Nephrotic syndrome: Clinical Presentation and Biochemical Diagnosis

Case Presentation
A 62-year-old man with a 10-year history of type 2 diabetes mellitus visited the hospital with complaints of swelling in his lower extremities. The patients' had a co-incidence of diabetes mellitus and hypertension. The clinical laboratory report showed the following observations:

Biochemical Parameters
Serum Glucose
250 mg/dL
Serum Albumin
Serum Creatinine
1.5 mg/dL
Blood Urea itrogen
Serum Sodium
130 mEq/L
Serum Potassium
4.3 mEq/L
Serum Total Cholesterol
275 mg/dL
Serum Anti-ANA antibodies
Serum Rheumatoid factors
Serum Cryoglobulins

Urine examinations
Urinary proteins: 5.0 gm/dL
Urinary glucose: ++

Provisional diagnosis: Diabetic kidney disease with hypoalbuminemia, massive protein loss( nephrotic syndrome), hypercholesterolemia.

Nephrotic Syndrome
Nephrotic syndrome is a clinical disorder characterized by proteinuria (>3.5g per day) which results from altered permeability of the glomerular filtration barrier for protein, namely the GBM and the podocytes and their slit diaphragms. Other metabolic complications include hypoalbuminemia, edema, hyperlipidemia, lipiduria, and hypercoagulability co-exist with massive proteinuria.

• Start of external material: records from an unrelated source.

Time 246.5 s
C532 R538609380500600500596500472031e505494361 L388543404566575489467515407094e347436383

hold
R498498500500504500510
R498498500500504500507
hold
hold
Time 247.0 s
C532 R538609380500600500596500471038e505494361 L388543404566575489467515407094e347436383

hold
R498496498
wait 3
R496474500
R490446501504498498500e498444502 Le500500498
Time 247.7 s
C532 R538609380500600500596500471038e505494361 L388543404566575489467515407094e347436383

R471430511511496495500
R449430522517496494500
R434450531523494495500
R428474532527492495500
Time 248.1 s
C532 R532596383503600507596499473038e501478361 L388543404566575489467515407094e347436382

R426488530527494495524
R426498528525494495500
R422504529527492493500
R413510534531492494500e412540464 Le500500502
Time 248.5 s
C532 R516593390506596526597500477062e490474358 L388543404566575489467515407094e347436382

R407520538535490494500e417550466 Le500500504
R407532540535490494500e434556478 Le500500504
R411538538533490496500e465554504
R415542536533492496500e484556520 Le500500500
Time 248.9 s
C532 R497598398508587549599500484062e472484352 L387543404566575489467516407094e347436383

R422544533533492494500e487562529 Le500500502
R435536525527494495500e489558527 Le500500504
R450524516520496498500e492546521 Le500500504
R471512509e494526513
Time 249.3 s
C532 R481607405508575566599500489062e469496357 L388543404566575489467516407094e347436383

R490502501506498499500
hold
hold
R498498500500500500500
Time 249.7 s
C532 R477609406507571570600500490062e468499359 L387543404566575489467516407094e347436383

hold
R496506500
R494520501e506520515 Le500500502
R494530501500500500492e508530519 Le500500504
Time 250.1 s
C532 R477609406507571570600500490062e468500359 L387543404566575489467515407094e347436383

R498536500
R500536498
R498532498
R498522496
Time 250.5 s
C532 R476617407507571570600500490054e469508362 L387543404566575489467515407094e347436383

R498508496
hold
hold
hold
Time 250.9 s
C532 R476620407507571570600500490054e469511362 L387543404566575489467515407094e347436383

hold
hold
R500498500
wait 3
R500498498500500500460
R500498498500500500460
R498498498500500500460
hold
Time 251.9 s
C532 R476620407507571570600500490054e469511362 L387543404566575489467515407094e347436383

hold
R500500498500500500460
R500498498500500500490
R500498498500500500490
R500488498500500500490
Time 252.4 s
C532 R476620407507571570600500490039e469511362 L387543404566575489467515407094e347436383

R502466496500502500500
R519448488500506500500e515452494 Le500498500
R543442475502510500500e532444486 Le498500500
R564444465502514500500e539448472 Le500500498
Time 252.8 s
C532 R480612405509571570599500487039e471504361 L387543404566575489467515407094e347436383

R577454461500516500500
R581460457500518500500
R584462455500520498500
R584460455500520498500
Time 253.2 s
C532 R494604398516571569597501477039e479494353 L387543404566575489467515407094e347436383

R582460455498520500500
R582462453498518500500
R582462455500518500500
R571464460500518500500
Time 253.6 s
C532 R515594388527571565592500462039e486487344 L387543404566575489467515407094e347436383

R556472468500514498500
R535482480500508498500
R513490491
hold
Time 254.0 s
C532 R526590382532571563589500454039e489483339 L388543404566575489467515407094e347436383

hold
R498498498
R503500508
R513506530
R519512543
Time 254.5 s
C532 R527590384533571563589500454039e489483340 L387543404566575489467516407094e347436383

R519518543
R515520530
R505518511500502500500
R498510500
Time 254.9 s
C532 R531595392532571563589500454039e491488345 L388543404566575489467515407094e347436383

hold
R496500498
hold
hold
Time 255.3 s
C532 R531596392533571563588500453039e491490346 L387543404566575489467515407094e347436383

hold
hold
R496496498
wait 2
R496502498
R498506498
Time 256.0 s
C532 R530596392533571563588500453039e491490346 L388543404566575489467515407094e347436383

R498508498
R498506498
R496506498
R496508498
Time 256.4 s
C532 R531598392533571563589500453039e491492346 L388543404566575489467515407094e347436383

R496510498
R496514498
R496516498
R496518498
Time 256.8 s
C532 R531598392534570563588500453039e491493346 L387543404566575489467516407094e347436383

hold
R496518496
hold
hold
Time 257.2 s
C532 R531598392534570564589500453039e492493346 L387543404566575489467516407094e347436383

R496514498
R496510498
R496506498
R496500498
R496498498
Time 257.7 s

Biochemical basis of diabetic kidney disease
Diabetic kidney disease or nephropathy is the leading cause of end-stage renal disease (ESRD). The earliest abnormalities in diabetic nephropathy are the thickening of the glomerular basement membrane and expansion of the mesangium due to the accumulation of the extracellular matrix. The expansion and injury of mesangial cells may occur by an increase in the mesangial cell glucose concentration. 
The high blood glucose and glomerular hypertension in the mesangial cells lead to cell proliferation, hypertrophy and stimulate the expansion of these cells. Glucose may bind reversibly and eventually irreversibly to proteins in the kidneys and circulation to form advanced glycosylation end products (AGEs). AGEs can form complex cross-links over years of hyperglycemia and can contribute to renal damage by stimulation of growth and fibrotic factors via receptors for AGEs. In addition. The cytokines and mediators of proliferation and expansion such as PDGF, TGF-beta, VEGF contribute to further renal and microvascular complications.

Biochemical basis of other metabolic complications
In nephrotic syndrome, hypoalbuminemia occurs due to increased renal loss and inadequate but increased hepatic synthesis of albumin. The hypoalbuminemia results in decreased intravascular oncotic pressure, leading to leakage of extracellular fluid from the blood to the interstitium. Intravascular volume falls, thereby stimulating the activation of the renin-angiotensin-aldosterone axis and the sympathetic nervous system and release of vasopressin (ADH), and suppressing arterial natriuretic peptide release. These neural and hormonal responses promote renal salt and water retention thereby restoring intravascular volume and triggering further leakage of fluid to the interstitium.

Increased hepatic lipoprotein synthesis occurs in response to reduced oncotic pressure and may be compounded by increased urinary loss of proteins that regulate lipid homeostasis. Low-density lipoproteins and cholesterol are increased in the majority of patients whereas very-low-density lipoproteins and triglycerides tend to rise in a patient with severe disease.

Hypercoagulability is multifactorial in origin and is caused by the increased loss of antithrombin III, altered levels and or activity of protein C and S, hyperfibrinogenemia due to increased hepatic synthesis, impaired fibrinolysis, and increased platelets aggregation.

Other metabolic complications of nephrotic syndrome include protein malnutrition and iron-resistant microcytic hypochromic anemia due to transferrin loss. Hypocalcemia and secondary hyperparathyroidism can occur as a consequence of vitamin D deficiency due to enhanced urinary excretion of cholecalciferol binding proteins.